Through Robert Gray’s poem Diptych, recalling past events over wonder and uncovering a new element to the events can inspire discoveries. These recollections are evoked through the nostalgia shown by the speaker in the poem, the catalyst being the persona’s parents. Gray paints the portrait of his mother emphasizing her caring nature, this is evident when he states “Her care you could watch reappear like the edge of tidal water in salt flats”, this simile illustrates the persona’s mother’s resurging, caring attitude in a visual image, displaying personal opinions of the persona derived from wonder. Gray further proves his mother’s protective instincts by claiming “It was this made her drive out of the neighbour’s bull from our garden with a broom”, doing this to protect “her seedlings”. This anecdote is a metaphor and that “her seedlings” actually refers to the persona and his mother’s protective nature over him, slowly understanding his mother’s attitude was just her way of showing her incorruptible care.

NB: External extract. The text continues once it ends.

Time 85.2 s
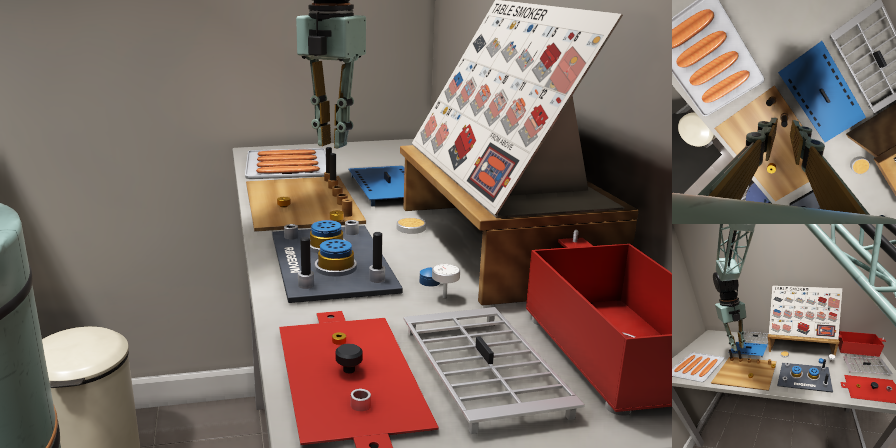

Leading the discovery that his mother was doing the best she could, however this realization differs to the one Gray has regarding the father. Gray describes his father as being “a drunkard”, a pathetic loner when Gray stated he “often drank alone” and even a racist and misogynist when Gray climes he read “Nothing by New York Jews; nothing by women, especially the French”. Despite all these atrocious qualities Gray still says, “I had long accepted him…he’d given me, shown me, the best advice”. The visual imagery “My pocket-knife slid sideways and pierced my hand – and so I dug with that one into the ashes”, of his blood mingling with his father’s ashes signifies the link between his parents and his blood is the unifying element.
While reflecting on his parent’s temperaments via wonder, the persona in Diptych discovered their differences and how they influenced him. Overall Gray expresses how discovery can be about having a renewed perception of the past and that the impact of these discoveries can be transforming for the individual. Through the nostalgia shown by Gray in this poem he is able to uncover a newfound perspective on his parents, only occurring by looking back at his life with retrospect.Therefore, we recognize that the process of discovery involves uncovering what is hidden and culminates a confronting reassessment of existing perceptions, thus stimulating an expanded awareness of humanity. The aforementioned texts by Gray exemplify literature as a platform for readers to vicariously undergo their own self-discovery, enlightening them of their position within the world.